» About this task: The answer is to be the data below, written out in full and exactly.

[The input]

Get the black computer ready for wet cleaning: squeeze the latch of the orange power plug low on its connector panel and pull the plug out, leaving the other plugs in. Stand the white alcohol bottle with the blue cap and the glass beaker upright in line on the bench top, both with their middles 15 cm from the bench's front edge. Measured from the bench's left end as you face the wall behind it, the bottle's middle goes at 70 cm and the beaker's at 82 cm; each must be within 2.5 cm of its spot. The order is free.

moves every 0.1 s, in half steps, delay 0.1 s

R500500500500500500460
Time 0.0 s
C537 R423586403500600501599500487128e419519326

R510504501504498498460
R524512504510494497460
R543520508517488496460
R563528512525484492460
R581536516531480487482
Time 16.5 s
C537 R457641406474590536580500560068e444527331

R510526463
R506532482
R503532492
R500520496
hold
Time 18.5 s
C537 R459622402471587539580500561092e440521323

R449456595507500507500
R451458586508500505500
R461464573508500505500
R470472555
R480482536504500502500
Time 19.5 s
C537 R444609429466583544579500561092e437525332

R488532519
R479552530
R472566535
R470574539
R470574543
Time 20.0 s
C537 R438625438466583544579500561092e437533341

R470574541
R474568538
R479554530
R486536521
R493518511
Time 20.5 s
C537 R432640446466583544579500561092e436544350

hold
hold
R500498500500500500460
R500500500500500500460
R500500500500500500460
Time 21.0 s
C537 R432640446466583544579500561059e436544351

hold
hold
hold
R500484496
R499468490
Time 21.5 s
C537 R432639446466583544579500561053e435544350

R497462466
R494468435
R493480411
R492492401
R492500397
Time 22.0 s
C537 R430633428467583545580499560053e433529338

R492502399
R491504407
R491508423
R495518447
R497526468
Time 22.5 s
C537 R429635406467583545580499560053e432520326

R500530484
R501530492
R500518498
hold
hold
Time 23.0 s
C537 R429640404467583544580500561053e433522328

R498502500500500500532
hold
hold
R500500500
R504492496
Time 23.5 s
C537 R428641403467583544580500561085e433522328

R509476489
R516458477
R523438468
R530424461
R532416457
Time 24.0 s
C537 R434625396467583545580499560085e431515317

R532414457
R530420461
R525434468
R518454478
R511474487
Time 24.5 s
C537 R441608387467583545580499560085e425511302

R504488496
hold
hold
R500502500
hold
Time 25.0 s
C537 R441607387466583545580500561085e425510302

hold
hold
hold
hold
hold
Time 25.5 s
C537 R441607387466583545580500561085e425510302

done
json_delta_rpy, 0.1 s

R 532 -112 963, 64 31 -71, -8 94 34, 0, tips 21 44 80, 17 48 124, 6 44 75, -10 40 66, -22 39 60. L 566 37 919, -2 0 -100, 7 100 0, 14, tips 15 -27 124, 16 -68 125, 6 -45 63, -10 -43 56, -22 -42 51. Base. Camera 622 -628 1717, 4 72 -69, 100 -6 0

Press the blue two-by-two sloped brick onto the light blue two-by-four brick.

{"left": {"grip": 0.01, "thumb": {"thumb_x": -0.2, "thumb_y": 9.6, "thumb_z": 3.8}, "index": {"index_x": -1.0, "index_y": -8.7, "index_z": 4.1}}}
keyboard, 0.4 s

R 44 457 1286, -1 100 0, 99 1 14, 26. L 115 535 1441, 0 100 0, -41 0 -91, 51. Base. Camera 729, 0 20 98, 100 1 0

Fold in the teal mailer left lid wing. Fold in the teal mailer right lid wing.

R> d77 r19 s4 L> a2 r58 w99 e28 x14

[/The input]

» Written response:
Get the black computer ready for wet cleaning: squeeze the latch of the orange power plug low on its connector panel and pull the plug out, leaving the other plugs in. Stand the white alcohol bottle with the blue cap and the glass beaker upright in line on the bench top, both with their middles 15 cm from the bench's front edge. Measured from the bench's left end as you face the wall behind it, the bottle's middle goes at 70 cm and the beaker's at 82 cm; each must be within 2.5 cm of its spot. The order is free.

moves every 0.1 s, in half steps, delay 0.1 s

R500500500500500500460
Time 0.0 s
C537 R423586403500600501599500487128e419519326

R510504501504498498460
R524512504510494497460
R543520508517488496460
R563528512525484492460
R581536516531480487482
Time 16.5 s
C537 R457641406474590536580500560068e444527331

R510526463
R506532482
R503532492
R500520496
hold
Time 18.5 s
C537 R459622402471587539580500561092e440521323

R449456595507500507500
R451458586508500505500
R461464573508500505500
R470472555
R480482536504500502500
Time 19.5 s
C537 R444609429466583544579500561092e437525332

R488532519
R479552530
R472566535
R470574539
R470574543
Time 20.0 s
C537 R438625438466583544579500561092e437533341

R470574541
R474568538
R479554530
R486536521
R493518511
Time 20.5 s
C537 R432640446466583544579500561092e436544350

hold
hold
R500498500500500500460
R500500500500500500460
R500500500500500500460
Time 21.0 s
C537 R432640446466583544579500561059e436544351

hold
hold
hold
R500484496
R499468490
Time 21.5 s
C537 R432639446466583544579500561053e435544350

R497462466
R494468435
R493480411
R492492401
R492500397
Time 22.0 s
C537 R430633428467583545580499560053e433529338

R492502399
R491504407
R491508423
R495518447
R497526468
Time 22.5 s
C537 R429635406467583545580499560053e432520326

R500530484
R501530492
R500518498
hold
hold
Time 23.0 s
C537 R429640404467583544580500561053e433522328

R498502500500500500532
hold
hold
R500500500
R504492496
Time 23.5 s
C537 R428641403467583544580500561085e433522328

R509476489
R516458477
R523438468
R530424461
R532416457
Time 24.0 s
C537 R434625396467583545580499560085e431515317

R532414457
R530420461
R525434468
R518454478
R511474487
Time 24.5 s
C537 R441608387467583545580499560085e425511302

R504488496
hold
hold
R500502500
hold
Time 25.0 s
C537 R441607387466583545580500561085e425510302

hold
hold
hold
hold
hold
Time 25.5 s
C537 R441607387466583545580500561085e425510302

done
json_delta_rpy, 0.1 s

R 532 -112 963, 64 31 -71, -8 94 34, 0, tips 21 44 80, 17 48 124, 6 44 75, -10 40 66, -22 39 60. L 566 37 919, -2 0 -100, 7 100 0, 14, tips 15 -27 124, 16 -68 125, 6 -45 63, -10 -43 56, -22 -42 51. Base. Camera 622 -628 1717, 4 72 -69, 100 -6 0

Press the blue two-by-two sloped brick onto the light blue two-by-four brick.

{"left": {"grip": 0.01, "thumb": {"thumb_x": -0.2, "thumb_y": 9.6, "thumb_z": 3.8}, "index": {"index_x": -1.0, "index_y": -8.7, "index_z": 4.1}}}
keyboard, 0.4 s

R 44 457 1286, -1 100 0, 99 1 14, 26. L 115 535 1441, 0 100 0, -41 0 -91, 51. Base. Camera 729, 0 20 98, 100 1 0

Fold in the teal mailer left lid wing. Fold in the teal mailer right lid wing.

R> d77 r19 s4 L> a2 r58 w99 e28 x14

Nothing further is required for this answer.